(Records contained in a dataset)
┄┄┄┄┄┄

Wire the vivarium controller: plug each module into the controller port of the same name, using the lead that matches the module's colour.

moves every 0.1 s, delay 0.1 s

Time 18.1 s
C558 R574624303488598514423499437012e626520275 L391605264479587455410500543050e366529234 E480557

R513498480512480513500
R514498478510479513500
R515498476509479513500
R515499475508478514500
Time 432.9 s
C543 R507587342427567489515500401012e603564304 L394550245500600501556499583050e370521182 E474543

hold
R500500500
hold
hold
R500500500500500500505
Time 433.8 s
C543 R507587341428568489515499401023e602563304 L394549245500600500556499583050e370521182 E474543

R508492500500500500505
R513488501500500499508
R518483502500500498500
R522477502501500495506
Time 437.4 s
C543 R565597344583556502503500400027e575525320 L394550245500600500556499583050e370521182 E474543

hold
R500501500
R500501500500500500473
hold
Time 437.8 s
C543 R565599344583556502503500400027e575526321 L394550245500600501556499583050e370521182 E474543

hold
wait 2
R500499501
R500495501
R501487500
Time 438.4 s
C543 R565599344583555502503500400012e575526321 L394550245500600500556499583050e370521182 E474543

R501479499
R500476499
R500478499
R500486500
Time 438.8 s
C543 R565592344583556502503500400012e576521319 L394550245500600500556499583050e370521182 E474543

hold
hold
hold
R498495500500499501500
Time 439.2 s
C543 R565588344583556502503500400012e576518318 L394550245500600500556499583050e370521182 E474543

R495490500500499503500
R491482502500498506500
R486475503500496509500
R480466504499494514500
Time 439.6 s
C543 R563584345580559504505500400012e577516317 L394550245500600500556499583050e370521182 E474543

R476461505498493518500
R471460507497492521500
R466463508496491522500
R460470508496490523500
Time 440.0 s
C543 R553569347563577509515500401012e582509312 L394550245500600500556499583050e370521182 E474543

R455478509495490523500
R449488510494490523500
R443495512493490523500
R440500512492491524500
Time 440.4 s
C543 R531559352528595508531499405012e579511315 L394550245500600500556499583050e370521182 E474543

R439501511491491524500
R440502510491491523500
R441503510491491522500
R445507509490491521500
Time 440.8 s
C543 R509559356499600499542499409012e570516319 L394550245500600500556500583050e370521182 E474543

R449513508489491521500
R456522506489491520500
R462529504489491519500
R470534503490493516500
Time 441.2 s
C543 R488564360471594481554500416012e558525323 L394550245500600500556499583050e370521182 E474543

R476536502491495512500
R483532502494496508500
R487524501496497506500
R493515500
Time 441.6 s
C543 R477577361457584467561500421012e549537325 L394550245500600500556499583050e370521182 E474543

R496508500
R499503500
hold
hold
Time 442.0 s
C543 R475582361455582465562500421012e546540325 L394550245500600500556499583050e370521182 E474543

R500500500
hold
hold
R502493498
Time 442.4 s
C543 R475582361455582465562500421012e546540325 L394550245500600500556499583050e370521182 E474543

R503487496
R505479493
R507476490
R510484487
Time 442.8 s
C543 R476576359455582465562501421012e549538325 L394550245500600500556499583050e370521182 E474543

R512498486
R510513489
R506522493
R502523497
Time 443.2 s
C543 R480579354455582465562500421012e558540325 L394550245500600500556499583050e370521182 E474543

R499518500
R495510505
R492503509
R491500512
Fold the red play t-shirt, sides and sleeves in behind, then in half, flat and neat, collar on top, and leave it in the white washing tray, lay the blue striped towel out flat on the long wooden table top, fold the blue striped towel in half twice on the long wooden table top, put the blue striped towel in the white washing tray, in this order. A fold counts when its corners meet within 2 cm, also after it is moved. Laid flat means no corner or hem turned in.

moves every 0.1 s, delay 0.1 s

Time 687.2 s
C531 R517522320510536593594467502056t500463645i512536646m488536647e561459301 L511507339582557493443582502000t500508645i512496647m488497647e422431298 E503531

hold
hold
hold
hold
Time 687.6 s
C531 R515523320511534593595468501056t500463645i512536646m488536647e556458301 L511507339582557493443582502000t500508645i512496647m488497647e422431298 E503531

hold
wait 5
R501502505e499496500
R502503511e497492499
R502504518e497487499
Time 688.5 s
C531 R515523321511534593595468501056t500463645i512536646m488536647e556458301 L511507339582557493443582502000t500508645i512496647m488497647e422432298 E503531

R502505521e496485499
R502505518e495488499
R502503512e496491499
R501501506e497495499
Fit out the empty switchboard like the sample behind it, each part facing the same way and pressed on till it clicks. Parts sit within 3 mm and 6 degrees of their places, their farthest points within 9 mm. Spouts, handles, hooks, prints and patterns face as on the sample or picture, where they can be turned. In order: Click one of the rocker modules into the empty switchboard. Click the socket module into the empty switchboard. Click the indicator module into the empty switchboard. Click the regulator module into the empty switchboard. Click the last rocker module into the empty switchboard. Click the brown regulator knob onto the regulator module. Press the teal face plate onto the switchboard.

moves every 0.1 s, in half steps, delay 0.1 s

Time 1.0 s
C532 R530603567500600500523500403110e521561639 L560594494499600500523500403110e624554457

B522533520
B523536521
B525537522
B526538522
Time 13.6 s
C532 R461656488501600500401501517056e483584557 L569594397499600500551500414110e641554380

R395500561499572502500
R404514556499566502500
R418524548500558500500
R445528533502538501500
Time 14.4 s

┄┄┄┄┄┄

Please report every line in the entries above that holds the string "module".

Wire the vivarium controller: plug each module into the controller port of the same name, using the lead that matches the module's colour.
Fit out the empty switchboard like the sample behind it, each part facing the same way and pressed on till it clicks. Parts sit within 3 mm and 6 degrees of their places, their farthest points within 9 mm. Spouts, handles, hooks, prints and patterns face as on the sample or picture, where they can be turned. In order: Click one of the rocker modules into the empty switchboard. Click the socket module into the empty switchboard. Click the indicator module into the empty switchboard. Click the regulator module into the empty switchboard. Click the last rocker module into the empty switchboard. Click the brown regulator knob onto the regulator module. Press the teal face plate onto the switchboard.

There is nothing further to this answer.